If no pattern in a series of repeated measurements is evident,
the presence of fixed systematic errors can only be found if the
measurements are checked, either by measuring a known quantity or by
comparing the readings with readings made using a different apparatus,
known to be more accurate. For example, if you think of the timing of a
pendulum using an accurate stopwatch
several times you are given readings randomly distributed about the
mean. Hopings systematic error is present if the stopwatch is checked
against the 'speaking clock'
of the telephone system and found to be running slow or fast. Clearly,
the pendulum timings need to be corrected according to how fast or slow
the stopwatch was found to be running.
Measuring instruments such as ammeters and voltmeters need to be checked periodically against known standards.

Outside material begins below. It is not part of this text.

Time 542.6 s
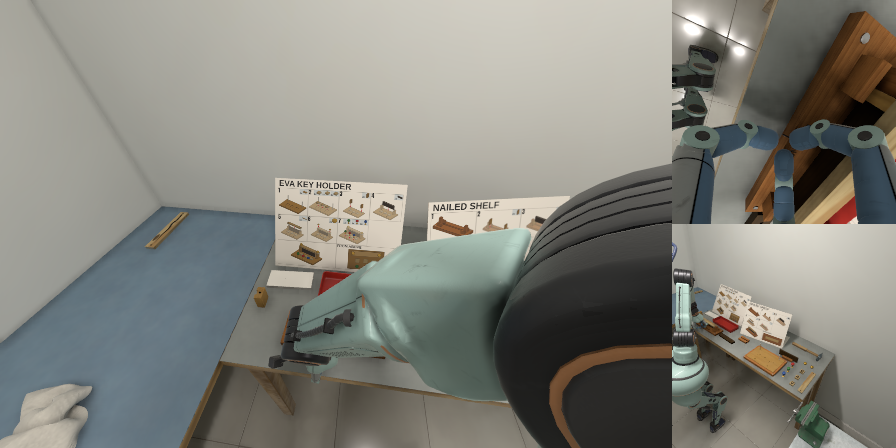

Systematic errors can also be detected by measuring already known quantities. For example, a spectrometer fitted with a diffraction grating may be checked by using it to measure the wavelength of the D-lines of the sodium electromagnetic spectrum
which are at 600 nm and 589.6 nm. The measurements may be used to
determine the number of lines per millimetre of the diffraction grating,
which can then be used to measure the wavelength of any other spectral
line.
Constant systematic errors are very difficult to deal with as
their effects are only observable if they can be removed. Such errors
cannot be removed by repeating measurements or averaging large numbers
of results. A common method to remove systematic error is through calibration of the measurement instrument.
Sources of random error
The
random or stochastic error in a measurement is the error that is random
from one measurement to the next. Stochastic errors tend to be normally distributed when the stochastic error is the sum of many independent random errors because of the central limit theorem. Stochastic errors added to a regression equation account for the variation in Y that cannot be explained by the included Xs.
Surveys
The term "Observational error" is also sometimes used to refer to response errors and some other types of non-sampling error.
In survey-type situations, these errors can be mistakes in the
collection of data, including both the incorrect recording of a response
and the correct recording of a respondent's inaccurate response. These
sources of non-sampling error are discussed in Salant and Dillman (1994)
and Bland and Altman (1996).
These errors can be random or systematic. Random errors are
caused by unintended mistakes by respondents, interviewers and/or
coders. Systematic error can occur if there is a systematic reaction of
the respondents to the method used to formulate the survey question.
Thus, the exact formulation of a survey question is crucial, since it
affects the level of measurement error.
Different tools are available for the researchers to help them decide
about this exact formulation of their questions, for instance estimating
the quality of a question using MTMM experiments or predicting this quality using the Survey Quality Predictor software (SQP). This information about the quality can also be used in order to correct for measurement error.
Effect on regression analysis
If the dependent variable in a regression is measured with error, regression analysis and associated hypothesis testing are unaffected, except that the R2 will be lower than it would be with perfect measurement.
However, if one or more independent variables is measured with error, then the regression coefficients and standard hypothesis tests are invalid.